| Valuation method | Value, $ | Upside, % |
|---|---|---|
| Artificial intelligence (AI) | 51.01 | -12 |
| Intrinsic value (DCF) | 21.89 | -62 |
| Graham-Dodd Method | 9.17 | -84 |
| Graham Formula | 29.75 | -49 |
Jiangsu Hengrui Medicine Co., Ltd. is a leading Chinese pharmaceutical company founded in 1970 and headquartered in Lianyungang, China. As a prominent player in the global drug manufacturing sector, Hengrui Medicine specializes in researching, developing, manufacturing, and commercializing innovative medicines worldwide. The company maintains a robust pipeline targeting oncology, metabolic disorders, pain management, autoimmune diseases, and other critical therapeutic areas. Key developmental assets include breakthrough treatments such as Camrelizumab, Apatinib, Pyrotinib, and multiple novel biologic candidates. With a market capitalization exceeding CNY 438 billion, Hengrui represents China's growing presence in the global pharmaceutical innovation landscape. The company's integrated approach from research to commercialization positions it as a significant contributor to healthcare advancement, particularly in developing cutting-edge cancer immunotherapies and targeted treatments that address unmet medical needs across global markets.
Jiangsu Hengrui Medicine presents a compelling investment case as China's leading innovative pharmaceutical company with strong financial metrics including CNY 27.98 billion in revenue, CNY 6.34 billion net income, and robust operating cash flow of CNY 7.42 billion. The company's minimal debt (CNY 69 million) against substantial cash reserves (CNY 24.82 billion) provides financial flexibility for continued R&D investment. However, investors should consider regulatory risks in both domestic and international markets, patent cliffs for existing products, and intense competition in the oncology space. The company's beta of 0.386 suggests lower volatility than the broader market, potentially appealing to risk-averse investors seeking exposure to China's growing pharmaceutical innovation sector. The dividend yield, while modest, complements total return potential driven by pipeline advancements and market expansion.
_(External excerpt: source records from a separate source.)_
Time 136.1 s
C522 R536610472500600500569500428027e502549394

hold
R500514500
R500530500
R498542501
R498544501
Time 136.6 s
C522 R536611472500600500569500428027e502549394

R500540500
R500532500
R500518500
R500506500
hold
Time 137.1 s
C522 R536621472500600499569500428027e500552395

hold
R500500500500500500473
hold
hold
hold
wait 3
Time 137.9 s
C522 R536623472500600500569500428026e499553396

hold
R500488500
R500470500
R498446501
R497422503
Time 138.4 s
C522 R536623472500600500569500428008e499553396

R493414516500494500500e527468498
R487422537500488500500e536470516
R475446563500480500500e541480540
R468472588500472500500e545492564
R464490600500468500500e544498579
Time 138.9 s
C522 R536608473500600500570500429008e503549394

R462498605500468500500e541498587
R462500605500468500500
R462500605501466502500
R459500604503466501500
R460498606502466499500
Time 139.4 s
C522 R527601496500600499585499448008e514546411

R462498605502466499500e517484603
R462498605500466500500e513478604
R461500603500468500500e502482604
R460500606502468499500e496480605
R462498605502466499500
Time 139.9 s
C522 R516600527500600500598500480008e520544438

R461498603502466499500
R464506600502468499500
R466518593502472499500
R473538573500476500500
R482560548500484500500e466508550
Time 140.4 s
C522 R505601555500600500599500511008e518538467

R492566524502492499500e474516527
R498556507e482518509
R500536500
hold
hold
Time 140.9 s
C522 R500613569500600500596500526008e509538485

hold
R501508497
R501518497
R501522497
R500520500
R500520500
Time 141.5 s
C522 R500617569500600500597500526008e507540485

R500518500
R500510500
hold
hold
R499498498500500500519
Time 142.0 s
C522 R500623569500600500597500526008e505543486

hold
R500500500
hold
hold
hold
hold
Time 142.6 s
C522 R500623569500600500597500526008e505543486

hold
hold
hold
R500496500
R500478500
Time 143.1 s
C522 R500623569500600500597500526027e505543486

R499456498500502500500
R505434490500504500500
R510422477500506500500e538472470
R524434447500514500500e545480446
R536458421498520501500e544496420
Jiangsu Hengrui Medicine has established a strong competitive position through its dual focus on innovative drug development and generics manufacturing. The company's primary competitive advantage lies in its extensive R&D pipeline featuring novel oncology assets, particularly its PD-1 inhibitor Camrelizumab and various targeted therapies. Hengrui benefits from lower R&D costs compared to Western counterparts while maintaining high scientific standards, allowing efficient innovation. The company's vertically integrated operations from research to commercialization provide cost advantages and quality control. However, Hengrui faces intensifying competition from both domestic Chinese pharmaceutical companies accelerating their innovation capabilities and multinational corporations expanding in China. The company's transition from generics to innovative drugs represents both an opportunity and vulnerability, as success depends on clinical trial outcomes and regulatory approvals. Hengrui's strong cash position enables sustained R&D investment, but the increasingly crowded PD-1/L1 inhibitor market requires differentiation through combination therapies and novel targets. The company's domestic market dominance provides a stable revenue base while international expansion remains challenging against established global players with deeper commercial infrastructure.